Вполне вероятно, что в Москве и вправду воспринимали свое царство правопреемником Джучиева улуса, на который Москва имела не меньше прав, чем Крым (тем более что и Гиреи, скорее всего, были не Чингизидами, а потомками монгольского рода Кереев). Присоединение земель на востоке и юге обосновывали некими «наследственными правами» (Астрахань объявлялась древним владением киевских князей), но уподобляться ордынским ханам Иван явно не желал, в частности и как православный государь. Заинтересованный в достижении «истинной» царской власти, а не в успехе «государства» в современном понимании (экономическое процветание, защита от внешних угроз), Иван IV нашел единственный способ «описать» ее на языке захватов и побед как выходящую за пределы «наследственных» русско-литовских и ордынских владений. Покорение Ливонии (пускай даже в форме вассального королевства), никогда прежде не входившей ни в какие «русские» государства, придавало Московскому царству подлинно имперский статус и подтверждало истинно самодержавный характер власти царя. Его власть и владения становились его личной заслугой как проявление божественной воли, а не восстановлением историко-юридической человеческой традиции.

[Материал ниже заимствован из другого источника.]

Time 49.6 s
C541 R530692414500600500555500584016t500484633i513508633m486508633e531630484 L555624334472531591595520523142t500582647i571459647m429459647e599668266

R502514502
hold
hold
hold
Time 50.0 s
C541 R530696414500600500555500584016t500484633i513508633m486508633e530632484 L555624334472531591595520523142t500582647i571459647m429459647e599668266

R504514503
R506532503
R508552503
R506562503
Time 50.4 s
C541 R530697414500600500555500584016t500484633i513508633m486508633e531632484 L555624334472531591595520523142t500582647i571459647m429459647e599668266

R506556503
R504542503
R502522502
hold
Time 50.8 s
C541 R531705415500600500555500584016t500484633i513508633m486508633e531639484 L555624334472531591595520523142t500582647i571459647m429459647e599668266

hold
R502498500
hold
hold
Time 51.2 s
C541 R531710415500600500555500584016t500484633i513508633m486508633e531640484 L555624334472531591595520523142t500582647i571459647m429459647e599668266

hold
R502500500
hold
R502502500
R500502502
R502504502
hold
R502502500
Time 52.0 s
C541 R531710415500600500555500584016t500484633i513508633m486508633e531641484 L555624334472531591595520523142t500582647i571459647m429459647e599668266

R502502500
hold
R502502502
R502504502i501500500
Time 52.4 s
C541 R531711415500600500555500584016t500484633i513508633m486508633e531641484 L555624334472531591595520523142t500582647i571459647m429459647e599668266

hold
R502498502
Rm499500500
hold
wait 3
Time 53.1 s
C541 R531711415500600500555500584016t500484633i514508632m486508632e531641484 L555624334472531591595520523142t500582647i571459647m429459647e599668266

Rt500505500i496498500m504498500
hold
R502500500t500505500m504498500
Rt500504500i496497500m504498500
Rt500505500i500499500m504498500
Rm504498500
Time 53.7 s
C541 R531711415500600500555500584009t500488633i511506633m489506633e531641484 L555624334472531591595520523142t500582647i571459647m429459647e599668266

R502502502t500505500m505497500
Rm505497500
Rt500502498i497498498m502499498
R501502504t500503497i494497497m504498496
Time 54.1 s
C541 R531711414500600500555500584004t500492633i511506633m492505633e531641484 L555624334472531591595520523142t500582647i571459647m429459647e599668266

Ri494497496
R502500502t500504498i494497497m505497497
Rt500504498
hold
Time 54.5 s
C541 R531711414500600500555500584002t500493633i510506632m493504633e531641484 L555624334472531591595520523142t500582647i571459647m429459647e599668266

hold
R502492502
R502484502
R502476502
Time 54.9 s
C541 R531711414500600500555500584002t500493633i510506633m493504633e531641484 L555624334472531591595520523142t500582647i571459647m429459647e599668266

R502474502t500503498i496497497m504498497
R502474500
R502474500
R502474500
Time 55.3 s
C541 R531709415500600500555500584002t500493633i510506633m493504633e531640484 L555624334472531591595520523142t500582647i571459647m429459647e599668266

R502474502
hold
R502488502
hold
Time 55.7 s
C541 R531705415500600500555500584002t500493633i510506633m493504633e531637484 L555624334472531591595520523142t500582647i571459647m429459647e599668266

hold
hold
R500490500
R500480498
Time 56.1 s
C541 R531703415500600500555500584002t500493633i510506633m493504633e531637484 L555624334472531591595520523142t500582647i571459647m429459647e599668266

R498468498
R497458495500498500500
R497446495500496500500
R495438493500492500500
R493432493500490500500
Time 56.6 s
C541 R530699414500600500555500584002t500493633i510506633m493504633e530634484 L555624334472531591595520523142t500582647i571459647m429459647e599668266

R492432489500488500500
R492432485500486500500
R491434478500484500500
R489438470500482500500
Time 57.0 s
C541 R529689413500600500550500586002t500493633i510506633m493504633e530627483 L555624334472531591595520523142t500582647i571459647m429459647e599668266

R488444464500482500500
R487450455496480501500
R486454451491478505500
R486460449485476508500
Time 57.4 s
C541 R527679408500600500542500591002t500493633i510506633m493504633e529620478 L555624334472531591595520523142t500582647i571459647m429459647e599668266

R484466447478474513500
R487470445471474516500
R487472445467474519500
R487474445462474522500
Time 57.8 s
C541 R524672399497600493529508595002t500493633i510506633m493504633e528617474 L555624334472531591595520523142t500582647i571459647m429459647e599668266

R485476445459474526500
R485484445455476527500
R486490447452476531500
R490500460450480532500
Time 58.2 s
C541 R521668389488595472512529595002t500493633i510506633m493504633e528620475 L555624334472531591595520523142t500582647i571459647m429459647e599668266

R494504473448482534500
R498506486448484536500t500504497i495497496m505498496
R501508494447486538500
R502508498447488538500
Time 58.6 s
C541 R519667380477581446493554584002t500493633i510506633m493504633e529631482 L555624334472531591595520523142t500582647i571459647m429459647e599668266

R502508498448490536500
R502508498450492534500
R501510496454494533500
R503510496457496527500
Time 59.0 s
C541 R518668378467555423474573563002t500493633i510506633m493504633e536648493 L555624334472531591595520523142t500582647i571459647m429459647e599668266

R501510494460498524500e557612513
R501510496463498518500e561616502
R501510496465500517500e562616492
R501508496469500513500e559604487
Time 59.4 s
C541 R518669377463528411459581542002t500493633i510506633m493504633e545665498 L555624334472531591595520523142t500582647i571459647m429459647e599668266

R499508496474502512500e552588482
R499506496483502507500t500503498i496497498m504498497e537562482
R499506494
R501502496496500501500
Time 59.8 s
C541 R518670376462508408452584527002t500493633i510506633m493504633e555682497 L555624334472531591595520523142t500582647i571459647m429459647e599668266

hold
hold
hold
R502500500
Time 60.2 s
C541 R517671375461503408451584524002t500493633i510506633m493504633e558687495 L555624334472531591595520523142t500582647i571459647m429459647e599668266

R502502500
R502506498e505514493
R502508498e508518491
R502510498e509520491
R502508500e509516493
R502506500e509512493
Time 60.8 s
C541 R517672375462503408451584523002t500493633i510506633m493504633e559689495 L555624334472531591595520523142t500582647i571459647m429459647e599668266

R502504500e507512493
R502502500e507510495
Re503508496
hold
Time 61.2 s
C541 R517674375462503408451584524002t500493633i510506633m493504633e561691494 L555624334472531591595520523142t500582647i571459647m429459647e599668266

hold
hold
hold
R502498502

Царское достоинство Ивана IV уже с 1554 г. начали признавать в Англии. В 1558 г. Константинопольский патриарх Иоасаф II писал Ивану, что «царское имя его поминается в Церкви Соборной по всем воскресным дням, как имена прежде бывших Византийских Царей; это повелено делать во всех епархиях, где только есть митрополиты и архиереи». Учитывая, что православное духовенство ВКЛ находилось в каноническом подчинении Константинопольской патриархии, это означало, что православные жители Литвы (а позже Речи Посполитой) должны были почитать московского царя как верховного защитника веры и наследника византийских императоров. (В 1596 г. эта политическая коллизия станет одним из стимулов переподчинения части православных епископов Речи Посполитой Папе Римскому в рамках Брестской унии православной и католической церкви.) Формальное юридическое признание императором Священной Римской империи и Ватиканом царского титула Ивана IV (не сводящееся к титулованию в отдельных посланиях, как при Василии III) было затруднено самим пониманием империи как единственным в своем роде высшем отражении власти божественной в земной власти. Несмотря на это, император Максимилиан II в 1576 г. предложил Ивану IV именоваться «всходным цесарем [восточным императором]» и признал его «цесарем всероссийским».
Однако международное признание особого статуса правителя Московии почти никак не отражалось на характере власти Ивана IV внутри страны, где он по-прежнему воспринимался великим князем московским. Как должна царская власть отличаться от великокняжеской по отношению к собственным подданным? Ответить на этот вопрос было труднее, чем в случае с отстаиванием царского титула на международной арене, тем более путем политической практики. Иван IV начал с усиления произвола, однако признаки тиранического правления вообще были характерны для европейских правителей раннего Нового времени, когда поиск новых форм легитимности власти толкал к демонстративному нарушению традиционных норм и ограничений власти государя. Еще Иван III — дед Ивана IV — заслужил прозвище Грозного, так что сама по себе жестокость наказания не выделяла московского великого князя из череды его предшественников и современников. Правившая Англией в 1553−1558 гг. Мария I Тюдор («Кровавая Мэри») прославилась казнями аристократии и высшего духовенства (включая архиепископа Кентерберийского): около 300 видных сторонников протестантизма были сожжены на кострах менее чем за четыре года (из них не менее 56 женщин). Казни протестантов проходили в соответствии с принятой юридической процедурой, а проявлявшийся при этом уровень жестокости был вполне типичен для того времени.